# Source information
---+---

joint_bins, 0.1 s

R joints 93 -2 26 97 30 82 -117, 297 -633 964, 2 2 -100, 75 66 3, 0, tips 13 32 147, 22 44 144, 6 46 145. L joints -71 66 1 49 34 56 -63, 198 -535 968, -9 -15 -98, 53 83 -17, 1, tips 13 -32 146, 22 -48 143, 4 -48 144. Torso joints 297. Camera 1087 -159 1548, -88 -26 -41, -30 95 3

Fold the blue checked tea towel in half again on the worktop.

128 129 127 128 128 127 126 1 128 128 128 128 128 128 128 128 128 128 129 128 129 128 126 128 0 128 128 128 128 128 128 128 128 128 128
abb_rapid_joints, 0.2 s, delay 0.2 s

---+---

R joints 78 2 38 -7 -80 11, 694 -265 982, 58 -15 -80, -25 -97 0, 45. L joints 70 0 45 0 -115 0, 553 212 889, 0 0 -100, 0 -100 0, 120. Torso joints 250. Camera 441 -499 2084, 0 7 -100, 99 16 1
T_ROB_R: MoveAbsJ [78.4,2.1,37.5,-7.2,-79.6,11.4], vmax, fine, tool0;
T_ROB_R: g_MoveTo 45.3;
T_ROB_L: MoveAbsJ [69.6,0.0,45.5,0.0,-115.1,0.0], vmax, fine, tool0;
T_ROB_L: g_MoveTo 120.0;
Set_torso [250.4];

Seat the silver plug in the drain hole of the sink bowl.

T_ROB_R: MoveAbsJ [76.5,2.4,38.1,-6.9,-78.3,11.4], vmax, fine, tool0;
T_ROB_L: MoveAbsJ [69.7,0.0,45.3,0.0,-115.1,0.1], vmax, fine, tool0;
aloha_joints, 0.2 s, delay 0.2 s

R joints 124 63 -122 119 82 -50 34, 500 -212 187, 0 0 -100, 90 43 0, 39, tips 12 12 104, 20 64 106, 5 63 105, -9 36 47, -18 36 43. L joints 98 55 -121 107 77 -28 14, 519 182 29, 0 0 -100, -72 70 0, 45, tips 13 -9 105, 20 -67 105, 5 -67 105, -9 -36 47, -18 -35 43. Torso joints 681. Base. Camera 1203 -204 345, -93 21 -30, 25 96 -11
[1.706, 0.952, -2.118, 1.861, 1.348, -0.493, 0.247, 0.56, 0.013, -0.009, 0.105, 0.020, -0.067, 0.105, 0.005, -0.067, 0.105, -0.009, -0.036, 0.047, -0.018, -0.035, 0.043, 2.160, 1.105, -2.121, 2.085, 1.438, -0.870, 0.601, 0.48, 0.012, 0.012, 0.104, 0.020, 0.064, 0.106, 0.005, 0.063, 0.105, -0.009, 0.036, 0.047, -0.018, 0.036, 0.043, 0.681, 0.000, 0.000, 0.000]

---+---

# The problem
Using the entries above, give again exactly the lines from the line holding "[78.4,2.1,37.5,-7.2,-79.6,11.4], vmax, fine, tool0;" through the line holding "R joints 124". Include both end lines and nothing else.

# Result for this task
T_ROB_R: MoveAbsJ [78.4,2.1,37.5,-7.2,-79.6,11.4], vmax, fine, tool0;
T_ROB_R: g_MoveTo 45.3;
T_ROB_L: MoveAbsJ [69.6,0.0,45.5,0.0,-115.1,0.0], vmax, fine, tool0;
T_ROB_L: g_MoveTo 120.0;
Set_torso [250.4];

Seat the silver plug in the drain hole of the sink bowl.

T_ROB_R: MoveAbsJ [76.5,2.4,38.1,-6.9,-78.3,11.4], vmax, fine, tool0;
T_ROB_L: MoveAbsJ [69.7,0.0,45.3,0.0,-115.1,0.1], vmax, fine, tool0;
aloha_joints, 0.2 s, delay 0.2 s

R joints 124 63 -122 119 82 -50 34, 500 -212 187, 0 0 -100, 90 43 0, 39, tips 12 12 104, 20 64 106, 5 63 105, -9 36 47, -18 36 43. L joints 98 55 -121 107 77 -28 14, 519 182 29, 0 0 -100, -72 70 0, 45, tips 13 -9 105, 20 -67 105, 5 -67 105, -9 -36 47, -18 -35 43. Torso joints 681. Base. Camera 1203 -204 345, -93 21 -30, 25 96 -11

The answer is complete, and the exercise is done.